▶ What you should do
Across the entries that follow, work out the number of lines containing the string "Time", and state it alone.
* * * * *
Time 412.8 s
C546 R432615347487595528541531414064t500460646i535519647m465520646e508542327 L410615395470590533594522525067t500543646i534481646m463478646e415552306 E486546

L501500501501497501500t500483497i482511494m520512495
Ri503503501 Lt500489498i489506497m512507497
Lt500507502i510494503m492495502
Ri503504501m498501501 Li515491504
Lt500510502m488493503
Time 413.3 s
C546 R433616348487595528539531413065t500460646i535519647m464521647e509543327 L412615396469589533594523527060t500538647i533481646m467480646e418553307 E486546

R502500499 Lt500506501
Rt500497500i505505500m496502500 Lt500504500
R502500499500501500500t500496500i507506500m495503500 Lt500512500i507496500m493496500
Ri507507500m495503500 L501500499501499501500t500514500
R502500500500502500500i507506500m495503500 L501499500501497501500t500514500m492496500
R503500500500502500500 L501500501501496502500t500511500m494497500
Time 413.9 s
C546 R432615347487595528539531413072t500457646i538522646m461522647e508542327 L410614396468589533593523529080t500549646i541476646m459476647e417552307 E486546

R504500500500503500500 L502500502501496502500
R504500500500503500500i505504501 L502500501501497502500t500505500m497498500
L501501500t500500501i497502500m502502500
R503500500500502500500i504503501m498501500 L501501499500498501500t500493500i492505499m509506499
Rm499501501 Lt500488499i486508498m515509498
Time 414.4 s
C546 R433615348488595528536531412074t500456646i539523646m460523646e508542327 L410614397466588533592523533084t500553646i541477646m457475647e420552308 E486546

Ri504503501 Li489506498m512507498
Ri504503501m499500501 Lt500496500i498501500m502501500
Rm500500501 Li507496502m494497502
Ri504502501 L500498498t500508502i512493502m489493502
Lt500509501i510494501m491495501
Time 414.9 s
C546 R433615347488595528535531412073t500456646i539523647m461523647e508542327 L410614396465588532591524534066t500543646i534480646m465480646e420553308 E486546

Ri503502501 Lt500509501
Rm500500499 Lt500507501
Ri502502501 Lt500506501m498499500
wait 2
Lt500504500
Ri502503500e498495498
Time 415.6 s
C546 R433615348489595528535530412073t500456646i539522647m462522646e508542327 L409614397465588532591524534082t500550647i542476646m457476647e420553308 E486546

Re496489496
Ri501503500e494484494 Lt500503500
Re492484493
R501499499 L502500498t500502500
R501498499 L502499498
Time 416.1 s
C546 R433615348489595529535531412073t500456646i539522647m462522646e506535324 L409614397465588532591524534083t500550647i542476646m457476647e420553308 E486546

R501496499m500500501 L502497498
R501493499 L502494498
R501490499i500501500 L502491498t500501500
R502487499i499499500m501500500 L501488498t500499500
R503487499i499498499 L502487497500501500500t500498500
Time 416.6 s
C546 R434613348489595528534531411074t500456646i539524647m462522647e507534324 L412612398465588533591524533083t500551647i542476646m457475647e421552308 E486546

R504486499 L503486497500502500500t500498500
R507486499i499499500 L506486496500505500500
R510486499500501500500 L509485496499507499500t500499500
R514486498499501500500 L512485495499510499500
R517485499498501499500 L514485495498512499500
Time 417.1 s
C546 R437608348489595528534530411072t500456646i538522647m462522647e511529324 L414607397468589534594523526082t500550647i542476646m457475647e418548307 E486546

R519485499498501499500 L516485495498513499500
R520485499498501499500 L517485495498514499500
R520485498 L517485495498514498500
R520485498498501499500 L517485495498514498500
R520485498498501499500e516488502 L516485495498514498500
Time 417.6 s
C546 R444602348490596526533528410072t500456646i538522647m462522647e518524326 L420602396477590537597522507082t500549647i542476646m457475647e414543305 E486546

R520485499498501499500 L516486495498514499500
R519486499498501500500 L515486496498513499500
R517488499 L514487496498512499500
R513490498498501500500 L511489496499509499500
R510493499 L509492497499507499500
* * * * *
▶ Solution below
10